The details are in the Stack Overflow post, I'll include it below. If this is something we might be interested in bringing into core, I'm more than happy to work on a PR.

Here's how I'm instantiating the class:

import numpy as np
from pandas.io.stata import StataWriter
from sqlalchemy import create_engine
from stata import SQLStataWriter


engine = create_engine("postgresql+psycopg://{user}@{host}:{port}/{dbname}".format([credentials])).connect()
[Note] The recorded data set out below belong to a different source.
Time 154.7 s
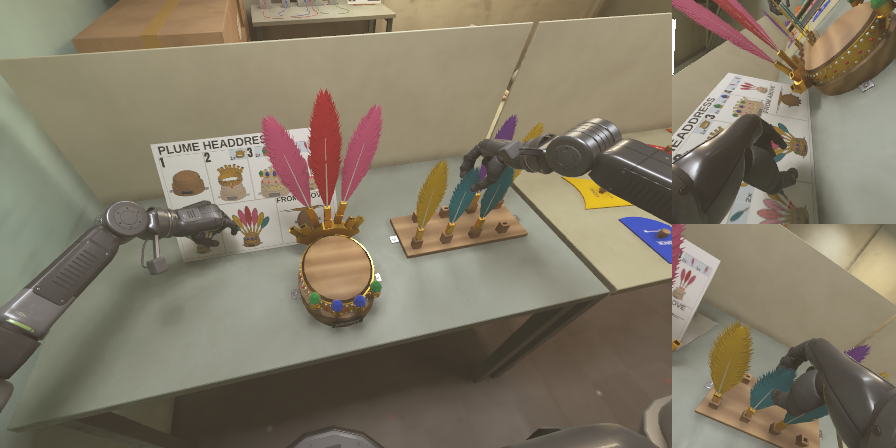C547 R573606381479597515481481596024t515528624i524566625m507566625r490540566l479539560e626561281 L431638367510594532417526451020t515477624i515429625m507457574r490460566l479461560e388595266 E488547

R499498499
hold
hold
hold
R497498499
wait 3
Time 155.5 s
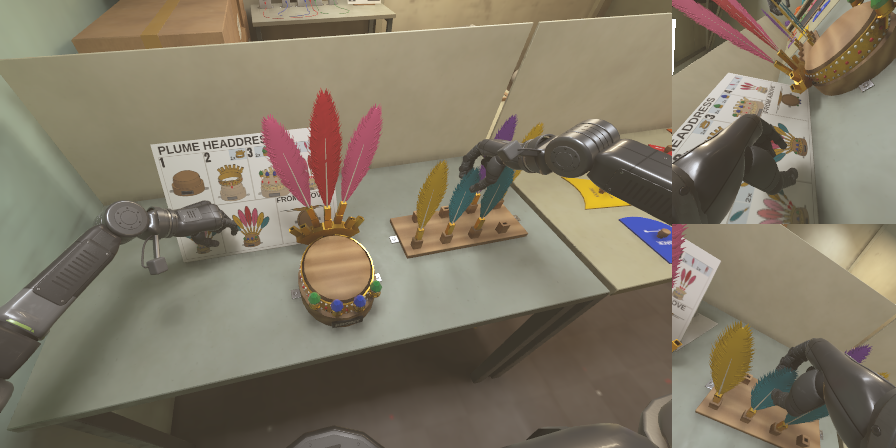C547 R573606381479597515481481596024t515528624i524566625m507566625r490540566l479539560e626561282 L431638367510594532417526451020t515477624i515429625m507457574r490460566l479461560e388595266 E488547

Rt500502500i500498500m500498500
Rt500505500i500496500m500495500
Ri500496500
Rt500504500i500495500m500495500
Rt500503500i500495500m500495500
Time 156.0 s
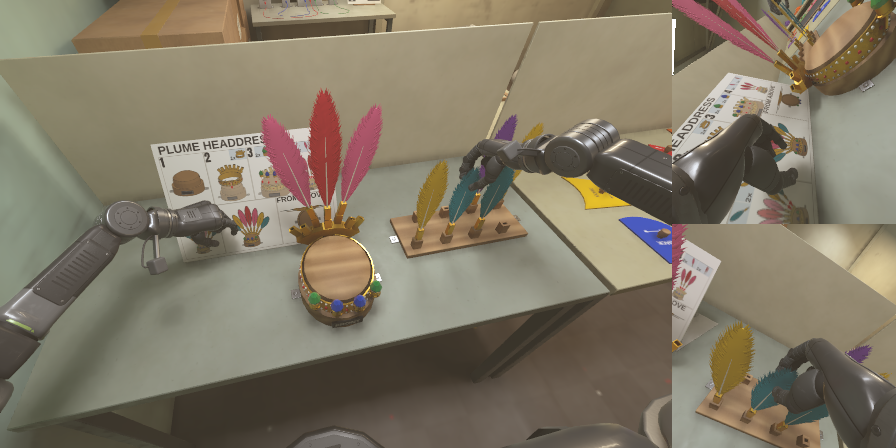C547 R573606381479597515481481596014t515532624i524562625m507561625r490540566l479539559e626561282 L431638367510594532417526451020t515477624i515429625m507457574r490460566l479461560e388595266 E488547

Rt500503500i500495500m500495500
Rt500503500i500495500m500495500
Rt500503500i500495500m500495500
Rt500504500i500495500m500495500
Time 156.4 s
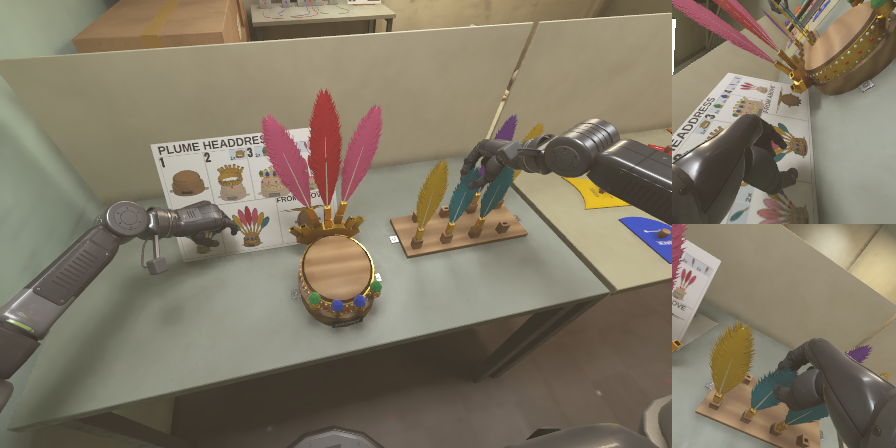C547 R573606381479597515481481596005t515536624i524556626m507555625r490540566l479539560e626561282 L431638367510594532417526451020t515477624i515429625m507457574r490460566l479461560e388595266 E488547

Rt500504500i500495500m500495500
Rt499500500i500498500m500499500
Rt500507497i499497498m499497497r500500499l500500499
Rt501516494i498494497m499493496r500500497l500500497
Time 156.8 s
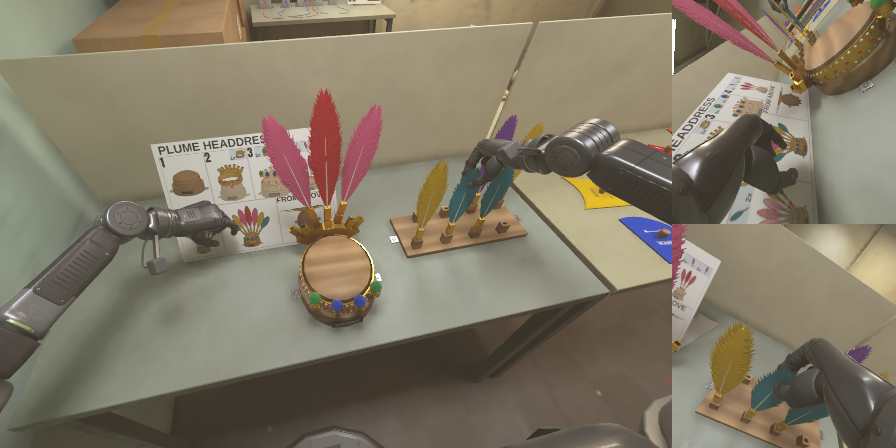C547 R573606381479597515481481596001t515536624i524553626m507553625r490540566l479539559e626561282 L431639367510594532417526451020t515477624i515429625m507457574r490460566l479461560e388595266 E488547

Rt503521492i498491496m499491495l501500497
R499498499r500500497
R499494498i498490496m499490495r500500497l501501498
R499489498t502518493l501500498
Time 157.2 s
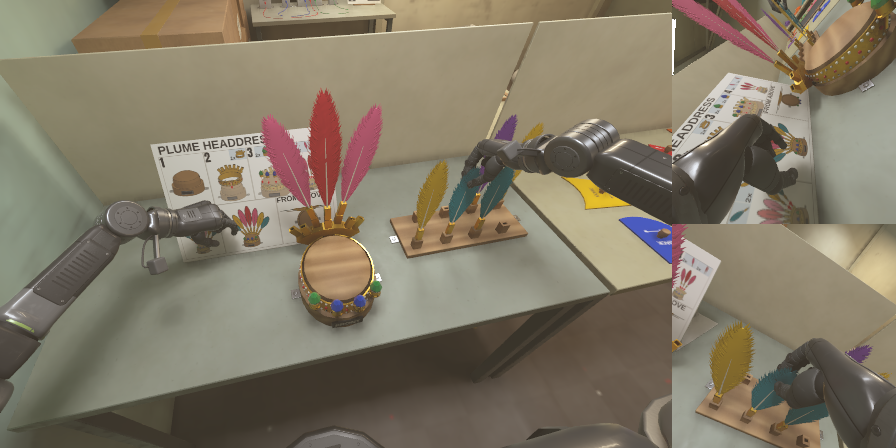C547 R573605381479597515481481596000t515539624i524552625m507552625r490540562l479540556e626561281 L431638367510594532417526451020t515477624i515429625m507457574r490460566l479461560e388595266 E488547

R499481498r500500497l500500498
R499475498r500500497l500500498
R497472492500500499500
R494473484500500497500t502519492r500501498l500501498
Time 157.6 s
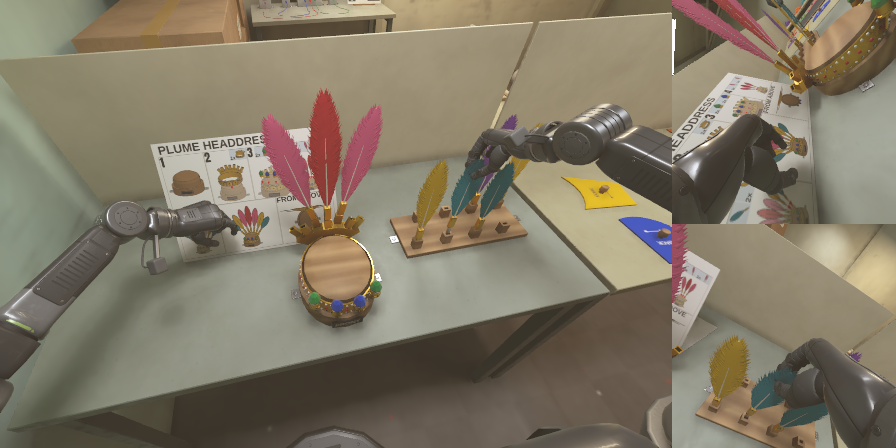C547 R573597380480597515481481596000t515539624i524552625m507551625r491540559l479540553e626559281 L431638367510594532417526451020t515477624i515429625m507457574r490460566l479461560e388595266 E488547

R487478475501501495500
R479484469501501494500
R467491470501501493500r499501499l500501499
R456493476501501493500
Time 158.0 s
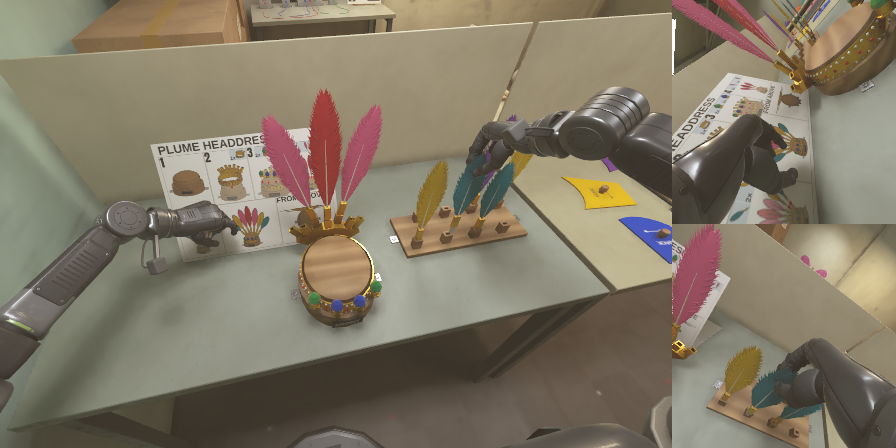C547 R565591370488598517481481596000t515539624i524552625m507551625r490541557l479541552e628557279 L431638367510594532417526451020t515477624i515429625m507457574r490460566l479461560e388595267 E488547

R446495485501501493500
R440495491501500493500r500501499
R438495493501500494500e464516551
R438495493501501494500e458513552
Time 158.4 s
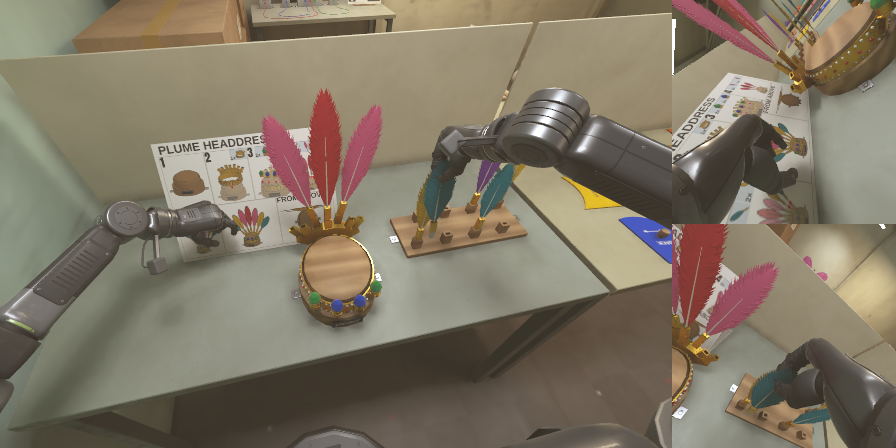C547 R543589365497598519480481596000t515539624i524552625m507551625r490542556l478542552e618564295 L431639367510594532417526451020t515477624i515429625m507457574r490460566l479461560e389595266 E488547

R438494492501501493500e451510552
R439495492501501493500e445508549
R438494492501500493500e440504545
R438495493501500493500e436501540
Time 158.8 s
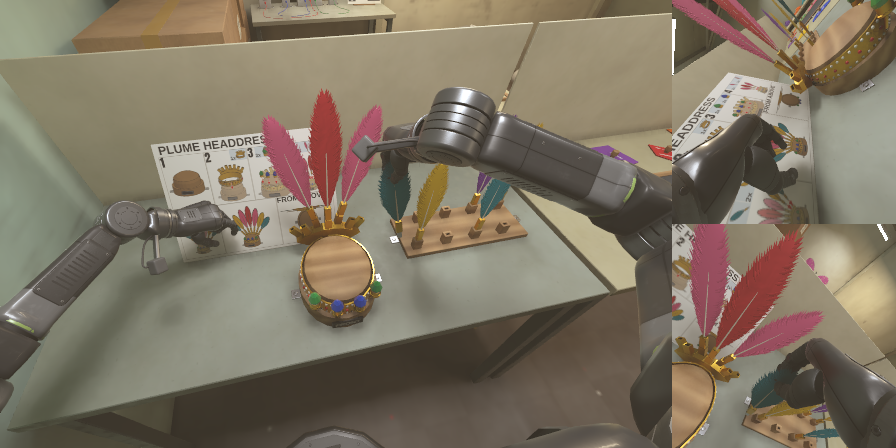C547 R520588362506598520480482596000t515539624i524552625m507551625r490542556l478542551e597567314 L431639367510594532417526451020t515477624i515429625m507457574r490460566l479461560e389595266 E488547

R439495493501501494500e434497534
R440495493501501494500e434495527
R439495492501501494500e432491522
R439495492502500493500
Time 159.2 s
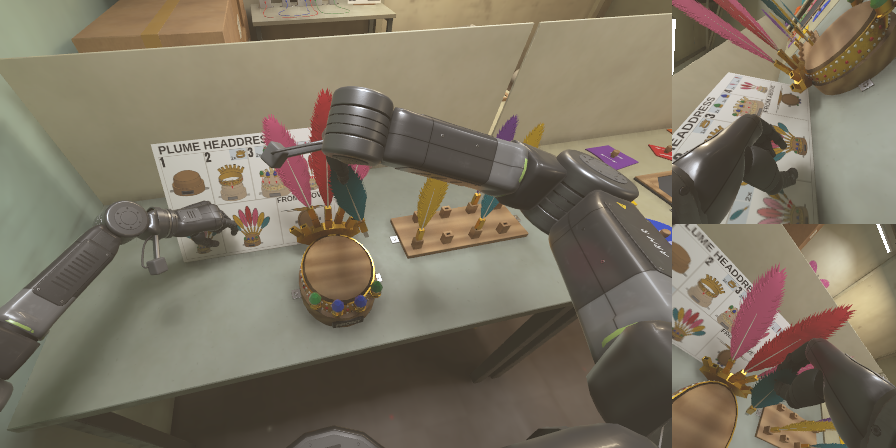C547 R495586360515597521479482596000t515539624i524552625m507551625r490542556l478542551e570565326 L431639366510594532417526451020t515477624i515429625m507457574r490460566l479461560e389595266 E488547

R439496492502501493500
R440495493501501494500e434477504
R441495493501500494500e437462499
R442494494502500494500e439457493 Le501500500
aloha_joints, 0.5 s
sql = "SELECT cusip, permno, permco, bidlo, date FROM crsp_a_stock.dsf LIMIT 1000"

writer = SQLStataWriter(
     "./test.dta",
    sql,
    engine,
    50,
    dtype={
        "date": "datetime64[ns]",
    },
)
writer.write_file()

Here's the related post from Stack Overflow:

I'm trying to subclass the pandas StataWriter to allow passing a SQL query with chunksize to avoid running out of memory on very large result sets. I've gotten most of the way there, but am getting an error when I try to open up the file that is written by pandas in STATA: .dta file corrupt: The marker </data> was not found in the file where it was expected to be. This means that the file was written incorrectly or that the file has subsequently become damaged.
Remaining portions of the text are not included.